Don't look now but stocks are peeling back a bit after a nice run-up in the beginning of September. Just like so many times earlier this year (in addition to the past five years), strategists are wondering if this is just the market taking another breather.
If you’ve bought dips in the past this year, you’ve probably enjoyed some nice returns. The bears have been seeing future capitulation in every dip, and they’ve been burned each time they’ve bet against the larger market. Josh Brown, CEO of Ritholtz Management and co-author of the book Clash of the Financial Pundits says timing the market is a fool’s errand.
“I regard market-timing and forecasting as absurd,” Brown howls in the attached video. However, if one is so inclined, Brown points out some historical trends.
“Seasonally the back half of September, first week of October, has always been tricky for markets. Nobody knows why, there’s now logical reason, one theory is that going back one hundred years when we were an agrarian society this is when the banks would have to pony up their cash in order for farmers to hire enough hands to bring in the harvest, the banks wouldn’t be as flush, and as a result investment markets wouldn’t get that benefit.”
Seasonality and history of agrarian-focused markets aside, Brown sees one reason why certain sectors are getting hit in the market – the strong dollar. “The dollar has been on a tear, to me that is the number one story for the investment markets of the late summer, early fall… at the end of the day the effect that it has on the equity markets is really interesting.”

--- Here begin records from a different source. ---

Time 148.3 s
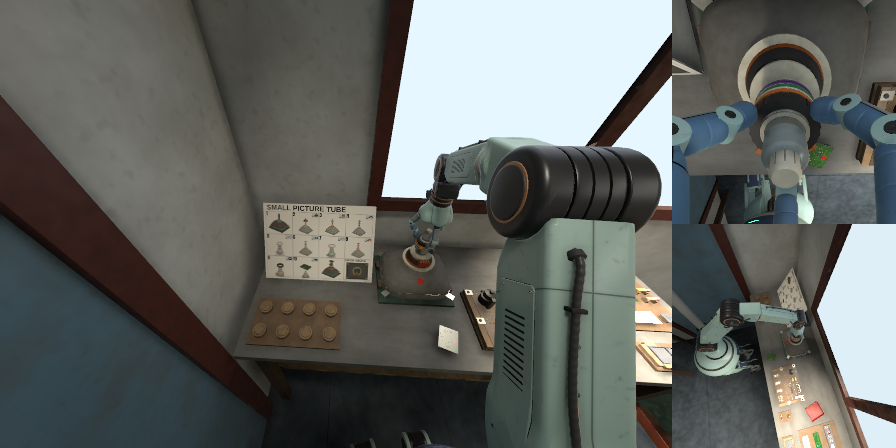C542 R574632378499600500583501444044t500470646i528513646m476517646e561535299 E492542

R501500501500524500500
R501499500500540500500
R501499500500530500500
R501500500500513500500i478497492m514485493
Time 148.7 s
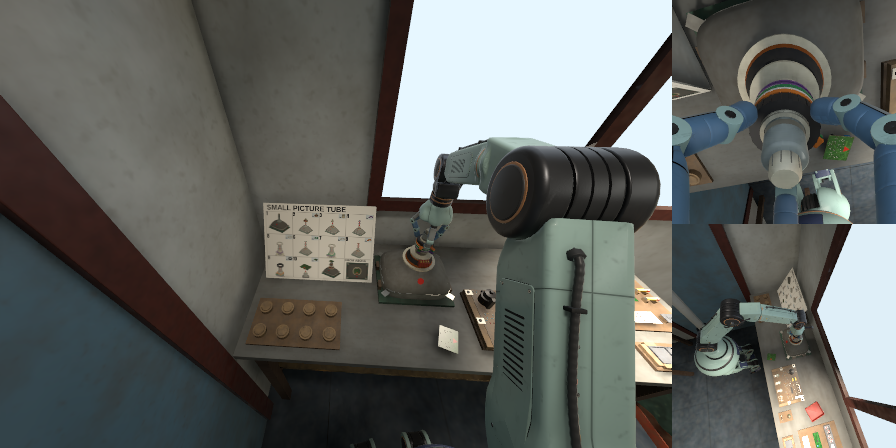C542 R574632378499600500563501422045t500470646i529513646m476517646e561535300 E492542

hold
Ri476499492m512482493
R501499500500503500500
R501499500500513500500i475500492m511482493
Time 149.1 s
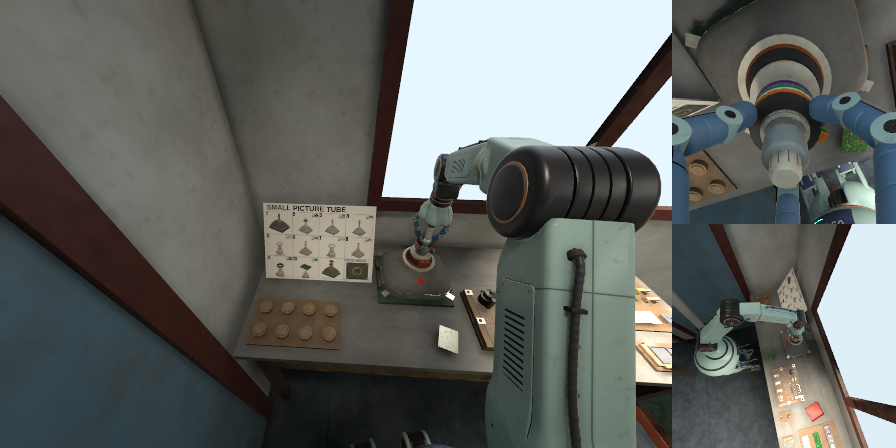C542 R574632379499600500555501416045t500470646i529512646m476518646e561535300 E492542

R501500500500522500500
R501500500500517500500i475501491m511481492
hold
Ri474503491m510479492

Dollar sensitivity is in particular hurting some sector more than others. “For example, the three sectors that have the highest percentage of stocks below their 200-day moving average, they are the three sectors that are most susceptible to a stronger dollar.” Those sectors are industrials, materials, and energy. Brown believes without the participation of these three sectors, it is hard to envision a scenario where the S&P 500 (^GSPC) makes new highs.

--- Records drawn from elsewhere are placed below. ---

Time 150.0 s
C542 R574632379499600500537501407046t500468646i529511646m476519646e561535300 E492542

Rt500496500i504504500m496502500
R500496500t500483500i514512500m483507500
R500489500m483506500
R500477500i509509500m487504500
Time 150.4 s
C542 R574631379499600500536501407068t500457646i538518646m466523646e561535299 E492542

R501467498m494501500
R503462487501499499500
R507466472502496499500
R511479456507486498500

What this comes down to is perhaps taking a look at your portfolio to see if a rebalancing is necessary. “A lot of people missed the rally last year where they didn’t capture all of it and what we’ve seen is people taking more aggressive bets in order to make up for that this year,” he notes.

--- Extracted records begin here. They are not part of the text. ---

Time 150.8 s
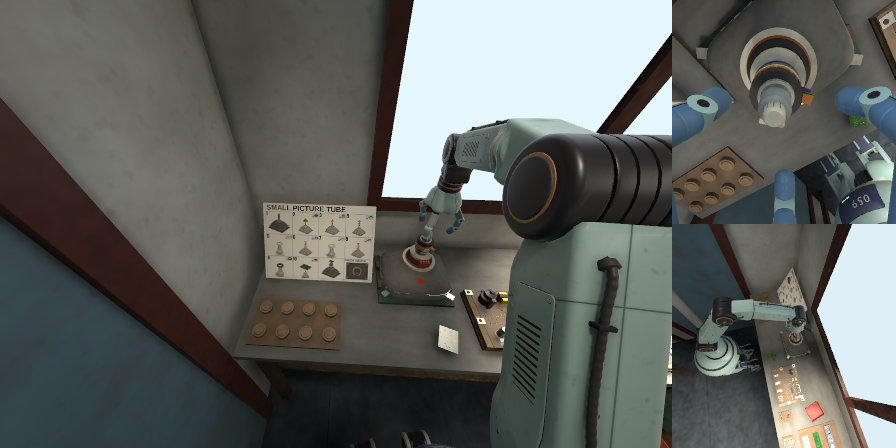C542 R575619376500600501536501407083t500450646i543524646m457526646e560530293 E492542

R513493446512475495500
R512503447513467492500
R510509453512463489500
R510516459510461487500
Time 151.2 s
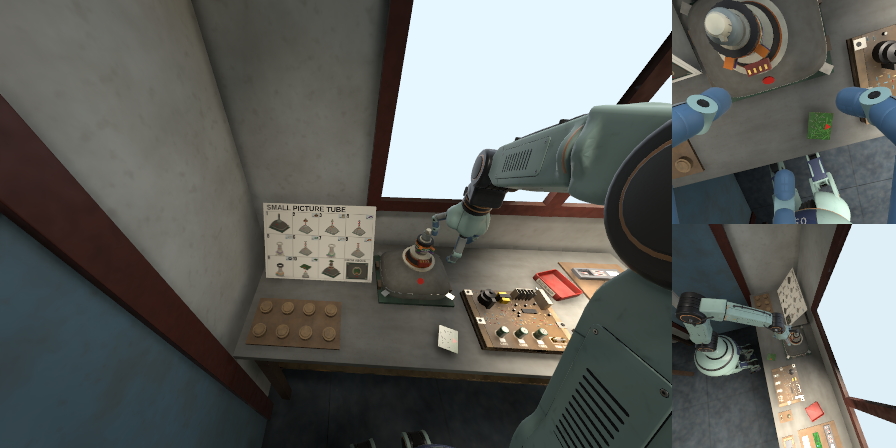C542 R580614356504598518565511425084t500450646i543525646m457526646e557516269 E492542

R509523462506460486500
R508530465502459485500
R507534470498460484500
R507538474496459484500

“If you have a one or two percent correction in the S&P which is hilariously small, and you feel uncomfortable or you’re looking at the balance of your account and its down more than you thought it would be on a minor tremor, what’s actionable is you look at that and you say, ‘well why am I betting so heavily on U.S. equities, why are U.S. stocks 90% of my portfolio… maybe I’m not doing enough in fixed income?’” Essentially, in Brown’s eyes it's time to take a litmus test of your portfolio and see if anything’s out of whack.